DANNEMORA — As medical services expanded and improved over the last 70 years, Clinton Correctional Facility’s hospital changed with the times.
But increased demands of patient care, officers, health providers and inmates began to outgrow the hospital’s small, aging quarters.
So when the construction of a larger state-of-the-art health-care unit began in 2005, many saw the $22 million project as a much-needed improvement for the largest maximum-security prison in the state.
IMPROVEMENTS
“It’s a tremendous leap forward,” Superintendent Dale Artus said recently. “It meets the modern health-care needs of our inmates much better.”
After years of anticipation, the four-story complex opened last August and staff transitioned into the new 63,000-square-foot unit, which features more secure holding areas, a larger pharmacy, additional office space and an entire floor dedicated to the growing mental-health unit.
Artus credits the staff and their ideas with helping to get the new unit up and running smoothly.
For Elizabeth Blaise, a senior nurse specializing in preventive care and health education, the improvements have made her role as a chronic-care nurse much easier.
“It’s more modern and more up-to-date,” the 19-year nursing veteran said.
She noted the enhanced computerized data system that helps her track records and prescriptions.
“It’s so much better ... and I can do a lot of patient teaching now. I absolutely love it.”
Supervising pharmacist Paulette LeDuc also praised the unit, saying, “It’s much better for us. It’s more efficient overall, and there’s less distractions. And it’s more secure.”
NEW TECHNOLOGY
Beyond the heavy prison gates, there’s a new digital X-ray machine, spacious infirmary, high-tech dental and optometry units and a specialized telemedicine machine that’s connected to an outside medical center for emergency patient-care assistance.

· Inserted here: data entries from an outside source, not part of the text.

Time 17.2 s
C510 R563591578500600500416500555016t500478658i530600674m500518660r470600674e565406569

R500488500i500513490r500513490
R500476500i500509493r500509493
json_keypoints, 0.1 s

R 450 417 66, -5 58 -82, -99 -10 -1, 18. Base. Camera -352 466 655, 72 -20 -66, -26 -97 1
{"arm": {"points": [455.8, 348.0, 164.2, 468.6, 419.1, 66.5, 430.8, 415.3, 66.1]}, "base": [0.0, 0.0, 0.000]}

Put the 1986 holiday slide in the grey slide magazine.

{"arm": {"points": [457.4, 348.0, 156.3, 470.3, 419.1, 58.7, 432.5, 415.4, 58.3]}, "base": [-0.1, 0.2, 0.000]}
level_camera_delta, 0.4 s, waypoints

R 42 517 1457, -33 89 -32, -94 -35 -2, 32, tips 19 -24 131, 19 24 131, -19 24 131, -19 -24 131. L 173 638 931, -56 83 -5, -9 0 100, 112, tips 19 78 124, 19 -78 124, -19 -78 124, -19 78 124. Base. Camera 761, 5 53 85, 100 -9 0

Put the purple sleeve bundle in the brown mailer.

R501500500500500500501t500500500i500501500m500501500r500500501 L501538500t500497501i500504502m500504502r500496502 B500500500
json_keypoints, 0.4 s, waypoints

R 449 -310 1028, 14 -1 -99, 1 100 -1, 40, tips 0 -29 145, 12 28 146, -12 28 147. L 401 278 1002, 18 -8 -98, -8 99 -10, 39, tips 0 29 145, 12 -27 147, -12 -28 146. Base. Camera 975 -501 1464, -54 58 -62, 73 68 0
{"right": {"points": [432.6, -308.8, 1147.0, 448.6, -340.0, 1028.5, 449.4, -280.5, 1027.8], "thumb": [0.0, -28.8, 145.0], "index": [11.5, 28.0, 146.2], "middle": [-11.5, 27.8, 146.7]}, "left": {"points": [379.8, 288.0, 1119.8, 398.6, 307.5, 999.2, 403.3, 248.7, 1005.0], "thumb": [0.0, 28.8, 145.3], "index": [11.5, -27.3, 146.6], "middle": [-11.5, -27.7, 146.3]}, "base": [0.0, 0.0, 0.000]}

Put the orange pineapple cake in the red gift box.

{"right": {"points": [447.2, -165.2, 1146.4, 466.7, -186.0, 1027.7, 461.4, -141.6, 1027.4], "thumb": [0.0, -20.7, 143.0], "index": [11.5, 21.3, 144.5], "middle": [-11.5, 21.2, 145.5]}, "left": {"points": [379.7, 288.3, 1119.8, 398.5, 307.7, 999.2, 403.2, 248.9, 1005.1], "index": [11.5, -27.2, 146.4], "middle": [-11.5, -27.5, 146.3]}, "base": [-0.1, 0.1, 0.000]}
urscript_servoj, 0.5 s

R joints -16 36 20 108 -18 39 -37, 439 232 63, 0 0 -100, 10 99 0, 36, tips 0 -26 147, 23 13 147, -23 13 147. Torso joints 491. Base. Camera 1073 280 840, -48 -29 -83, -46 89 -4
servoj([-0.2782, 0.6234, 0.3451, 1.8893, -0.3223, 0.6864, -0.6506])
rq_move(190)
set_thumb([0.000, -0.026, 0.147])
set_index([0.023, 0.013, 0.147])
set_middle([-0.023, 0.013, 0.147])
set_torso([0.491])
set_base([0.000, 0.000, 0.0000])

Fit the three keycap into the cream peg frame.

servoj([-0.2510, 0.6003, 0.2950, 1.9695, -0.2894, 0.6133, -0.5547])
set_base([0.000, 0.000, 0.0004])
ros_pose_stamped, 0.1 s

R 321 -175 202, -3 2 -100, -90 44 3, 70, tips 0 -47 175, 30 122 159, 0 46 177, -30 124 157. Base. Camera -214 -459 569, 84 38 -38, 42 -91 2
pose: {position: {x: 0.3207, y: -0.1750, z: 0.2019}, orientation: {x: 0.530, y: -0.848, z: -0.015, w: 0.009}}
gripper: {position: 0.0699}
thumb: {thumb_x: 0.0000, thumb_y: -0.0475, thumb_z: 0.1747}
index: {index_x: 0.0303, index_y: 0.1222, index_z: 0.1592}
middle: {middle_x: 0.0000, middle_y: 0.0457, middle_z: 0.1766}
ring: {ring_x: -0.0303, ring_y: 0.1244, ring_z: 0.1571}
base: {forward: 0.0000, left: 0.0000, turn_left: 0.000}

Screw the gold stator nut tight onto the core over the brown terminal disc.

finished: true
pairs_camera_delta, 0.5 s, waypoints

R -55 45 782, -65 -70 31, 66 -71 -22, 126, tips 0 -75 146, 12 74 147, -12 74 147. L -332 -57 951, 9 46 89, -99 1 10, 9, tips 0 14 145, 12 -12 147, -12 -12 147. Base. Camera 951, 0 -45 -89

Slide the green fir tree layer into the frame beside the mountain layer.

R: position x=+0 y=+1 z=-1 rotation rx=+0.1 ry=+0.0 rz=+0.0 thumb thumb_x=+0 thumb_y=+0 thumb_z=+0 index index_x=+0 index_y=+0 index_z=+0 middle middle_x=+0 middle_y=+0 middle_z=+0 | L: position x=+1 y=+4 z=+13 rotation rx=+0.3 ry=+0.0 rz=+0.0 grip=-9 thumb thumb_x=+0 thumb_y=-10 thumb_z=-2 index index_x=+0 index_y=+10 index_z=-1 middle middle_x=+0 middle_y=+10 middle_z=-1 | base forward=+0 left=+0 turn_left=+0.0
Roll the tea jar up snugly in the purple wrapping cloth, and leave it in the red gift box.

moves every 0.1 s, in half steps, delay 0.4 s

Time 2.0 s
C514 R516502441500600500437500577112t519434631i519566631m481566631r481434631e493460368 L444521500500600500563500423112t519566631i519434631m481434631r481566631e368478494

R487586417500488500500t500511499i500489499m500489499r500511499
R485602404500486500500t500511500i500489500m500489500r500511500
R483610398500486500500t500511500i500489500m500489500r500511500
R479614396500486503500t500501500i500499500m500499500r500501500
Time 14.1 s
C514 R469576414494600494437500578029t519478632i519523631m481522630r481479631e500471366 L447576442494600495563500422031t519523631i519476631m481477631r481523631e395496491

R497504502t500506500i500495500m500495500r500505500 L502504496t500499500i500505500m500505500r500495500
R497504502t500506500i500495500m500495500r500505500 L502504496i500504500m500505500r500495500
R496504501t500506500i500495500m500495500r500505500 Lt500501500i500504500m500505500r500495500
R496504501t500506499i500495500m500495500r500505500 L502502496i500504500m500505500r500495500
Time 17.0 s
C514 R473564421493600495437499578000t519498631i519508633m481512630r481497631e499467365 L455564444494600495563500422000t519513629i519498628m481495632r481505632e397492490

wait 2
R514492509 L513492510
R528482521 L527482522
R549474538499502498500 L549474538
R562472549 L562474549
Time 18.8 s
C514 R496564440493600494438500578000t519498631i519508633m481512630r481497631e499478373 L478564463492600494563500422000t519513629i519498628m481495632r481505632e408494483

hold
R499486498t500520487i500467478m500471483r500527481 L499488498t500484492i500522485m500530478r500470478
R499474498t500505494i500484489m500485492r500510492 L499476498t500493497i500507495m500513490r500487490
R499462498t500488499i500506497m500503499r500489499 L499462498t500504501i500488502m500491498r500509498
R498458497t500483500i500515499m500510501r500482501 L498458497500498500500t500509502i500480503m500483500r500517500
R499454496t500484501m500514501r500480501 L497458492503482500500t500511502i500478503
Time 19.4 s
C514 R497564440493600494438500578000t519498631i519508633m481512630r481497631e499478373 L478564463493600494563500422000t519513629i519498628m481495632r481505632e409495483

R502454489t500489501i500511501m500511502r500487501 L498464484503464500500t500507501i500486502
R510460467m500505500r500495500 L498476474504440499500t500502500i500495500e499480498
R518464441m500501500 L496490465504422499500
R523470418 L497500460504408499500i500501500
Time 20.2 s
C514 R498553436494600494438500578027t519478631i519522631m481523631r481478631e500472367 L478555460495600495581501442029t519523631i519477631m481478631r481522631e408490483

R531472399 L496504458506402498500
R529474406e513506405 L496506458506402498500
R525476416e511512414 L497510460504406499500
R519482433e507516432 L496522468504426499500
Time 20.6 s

“The physical layout is so much more efficient,” Artus said as he walked around the floors. “And it’s a beautiful complex.”
MORE NURSES
The health-care unit has physicians, nurse practitioners, dentists, dental assistants, pharmacists, a phlebotomist, X-ray technician, mental-health team and a full staff of nurses, who together treat about 8 percent of the inmate population each day.
Artus said the unit brought a slight increase in the nursing staff to help ensure the best patient care for the nearly 3,000 inmates being housed at the facility.
STATE’S NEWEST
Department of Correctional Services spokesperson Erik Kriss said the code-complaint unit was part of a statewide “health-care plan of action” that was initiated in the early 1990s to bring new or rehabilitated health units to every maximum-security and most medium-security facilities.
Outside the department’s five regional medical units, the new Clinton Correctional Health-Care Unit is the largest in the state and was the last to be constructed.
“To provide health care to that many inmates,” Kriss said, “it makes sense to have a modern facility ... It’s just a matter of keeping up and keeping modern so we can provide (the best care possible).”
Kriss said the former hospital, which is now being used for other purposes, still housed pieces of the operating rooms that date back to the old Dannemora State Hospital.
“As our chief medical officer says, you can’t practice good medicine in a museum.”